Let’s imagine you are sitting comfortably on a plane that is waiting in line to take off. Suddenly you learn that one of the next ten planes that does take off will crash.
You don’t know which plane will crash but it could be yours.
What do you do?
You could do nothing. After all, you have a 90% chance your plane will not crash.
But then your family and close relatives are on the plane with you.
What do you decide to do?
Do Nothing? Or do Something?
Pretty sure we’d choose to do something to protect our families from a 1-in-10 chance of catastrophic harm.
Need-to-Know: We take an enormous risk by doing nothing
Keeping this unpleasant scenario in mind, consider the reality we find ourselves in.
At our current pace of carbon emissions, we will use up the remaining carbon budget for a 90% chance of keeping climate warming to 2 degrees C in just 12 years.
Yes, just 12 years from now.
In 2035 there can be no emissions from then on wards, otherwise, forget 2C.
What about well-below 2C?
All the nations in the world previously agreed to stay well-below 2C under the 2015 Paris Climate Agreement. At current levels of carbon emissions, 40 billion tons a year, the carbon budget for well-below 2C would be gone sooner, i.e., 2032 or so.
What about 1.5C?
This year’s 40 billion tons of emissions would have to effectively go to zero tons five years from now—2028. And emissions would need to continue to stay at net zero year after year to have a 90% chance at 1.5C
Not going to happen.
Even the climate scientists whose work this is based on say there is no way of keeping warming at 1.5C now. We’ve left it too late.
“We haven’t stopped emissions from increasing. Governments have failed to control emissions,” said Christopher Smith, a University of Leeds climatologist and co-author of the study published last week in Nature Climate Change.
These tighter carbon-budget timetables may seem surprising, but they’re only an update or refinement on what’s been previously established carbon budgets.

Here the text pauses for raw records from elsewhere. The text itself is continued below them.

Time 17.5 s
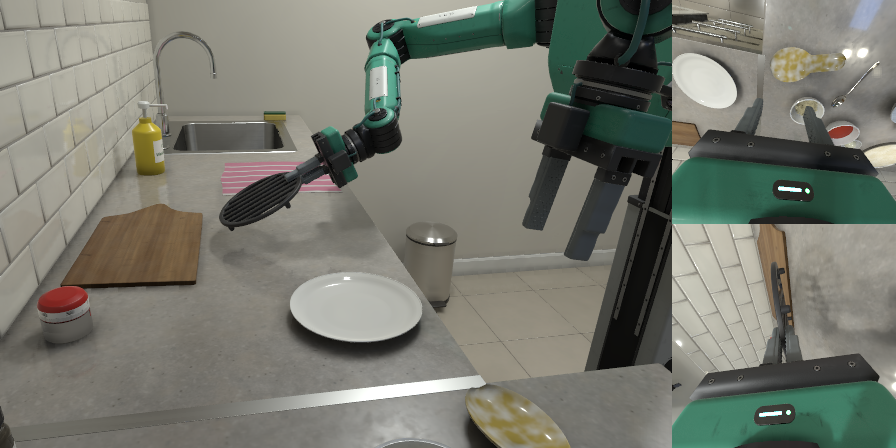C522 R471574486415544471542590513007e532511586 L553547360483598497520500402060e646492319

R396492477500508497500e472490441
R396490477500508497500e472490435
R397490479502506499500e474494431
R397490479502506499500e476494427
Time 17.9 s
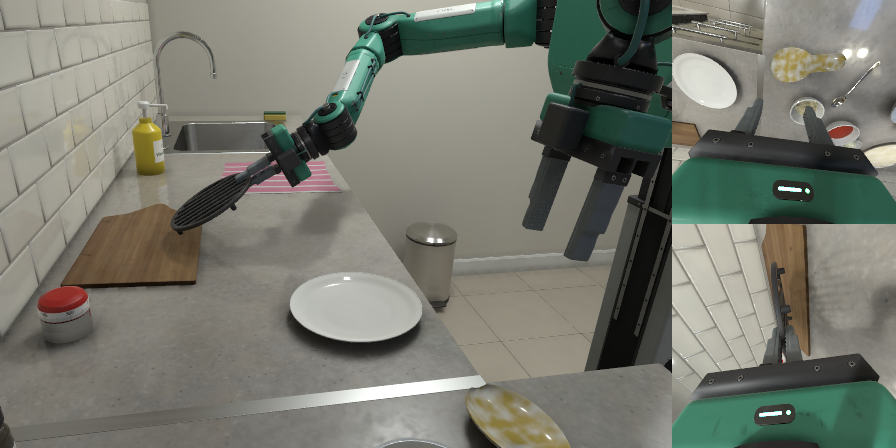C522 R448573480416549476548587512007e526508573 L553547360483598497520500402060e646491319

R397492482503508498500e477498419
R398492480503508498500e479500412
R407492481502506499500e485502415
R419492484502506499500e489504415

Need-to-Know: For every tenth of a degree means 100 million more people will suffer*
In a press conference, Smith and the other scientists urged us jurnos to convey the importance of limiting global warming to 1.6C or 1.7C because every tenth of a degree has enormous consequences for all of us. Every extra bit of warming increases the number and intensity of extreme weather including storms, floods, and droughts, and the risks of crop failures, wildfires, and water shortages.
“It is remarkable how risky we are willing to be,” said study co-author, Joeri Rogelj, a climate scientist at Imperial College London.

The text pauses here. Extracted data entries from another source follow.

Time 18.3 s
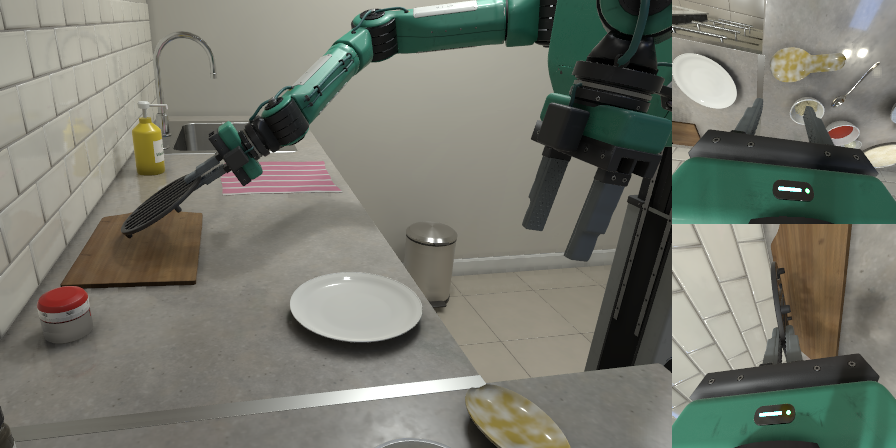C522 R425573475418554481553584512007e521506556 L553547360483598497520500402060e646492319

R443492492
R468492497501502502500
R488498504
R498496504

For context: Major oil producers had record profits for 2022.
Exxon $56 billion; Chevron $36.5 billion; etc. More than $200 billion in profits overall for the oil giants.
Here’s what the UN Secretary-General said about this today.
Fossil fuel barons and their enablers have helped create this mess; they must support those suffering as a result. I call on governments to tax the windfall profits of the fossil fuel industry and devote some of those funds to countries suffering loss and damage from the climate crisis.
Need-to-Know: Someone has to pay the climate bill.
Until next time. Be well.
Stephen
P.S. To be clear, I’m using the 90% chance budget, almost all jurnos, including myself, have previously used the 50-50 chance budget numbers. Pretty crazy to bet the future of human civilization and our well-being on a coin toss.
*A study shows that within 50 years, a billion people will either be displaced or forced to live in insufferable heat for every 1°C rise in global temperature.